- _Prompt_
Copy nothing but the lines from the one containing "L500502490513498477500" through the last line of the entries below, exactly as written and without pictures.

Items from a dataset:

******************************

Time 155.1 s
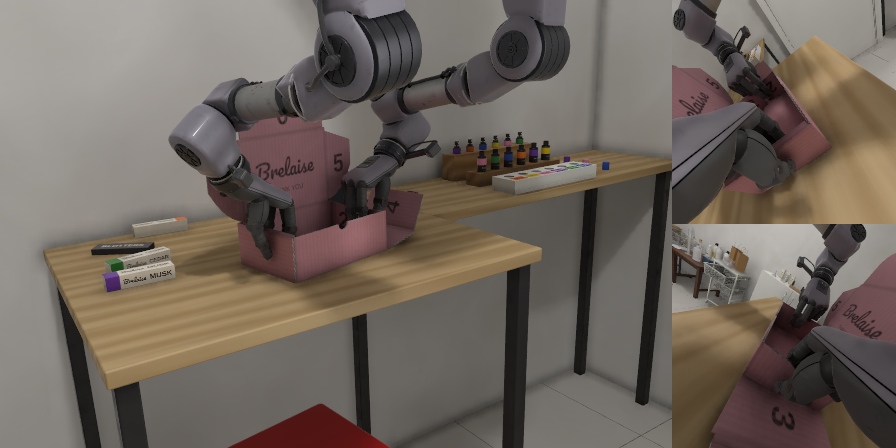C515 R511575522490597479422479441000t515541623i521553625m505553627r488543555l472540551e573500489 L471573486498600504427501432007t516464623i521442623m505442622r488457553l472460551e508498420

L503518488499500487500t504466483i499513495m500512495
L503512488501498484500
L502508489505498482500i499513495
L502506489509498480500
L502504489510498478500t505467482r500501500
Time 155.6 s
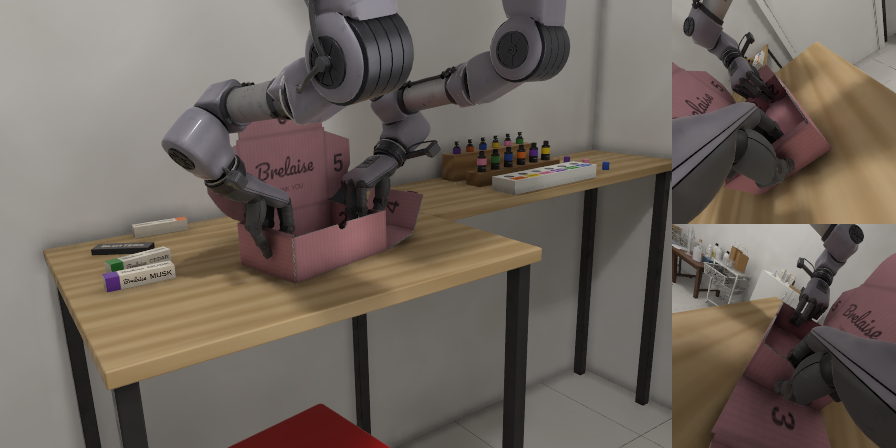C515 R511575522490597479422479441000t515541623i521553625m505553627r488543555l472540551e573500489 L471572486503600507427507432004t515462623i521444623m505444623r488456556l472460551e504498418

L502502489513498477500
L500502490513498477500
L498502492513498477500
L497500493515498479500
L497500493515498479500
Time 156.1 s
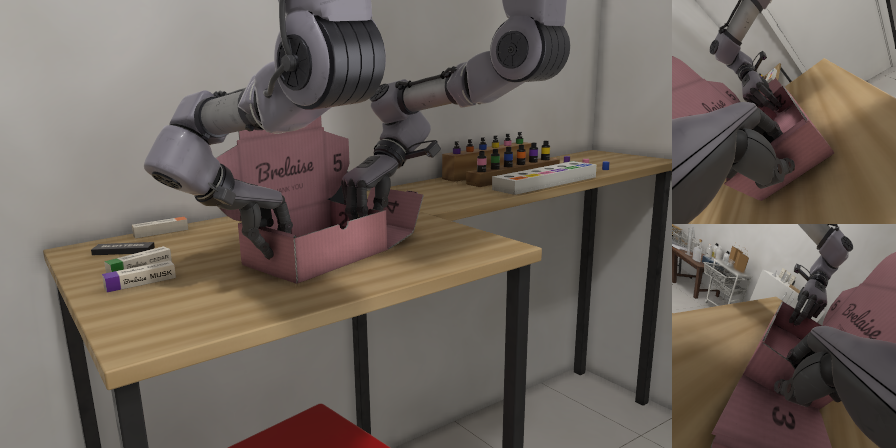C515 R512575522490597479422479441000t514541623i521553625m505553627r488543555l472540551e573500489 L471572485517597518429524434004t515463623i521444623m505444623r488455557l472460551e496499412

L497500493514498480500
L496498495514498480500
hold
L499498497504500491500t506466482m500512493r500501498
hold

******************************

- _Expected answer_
L500502490513498477500
L498502492513498477500
L497500493515498479500
L497500493515498479500
Time 156.1 s
C515 R512575522490597479422479441000t514541623i521553625m505553627r488543555l472540551e573500489 L471572485517597518429524434004t515463623i521444623m505444623r488455557l472460551e496499412

L497500493514498480500
L496498495514498480500
hold
L499498497504500491500t506466482m500512493r500501498
hold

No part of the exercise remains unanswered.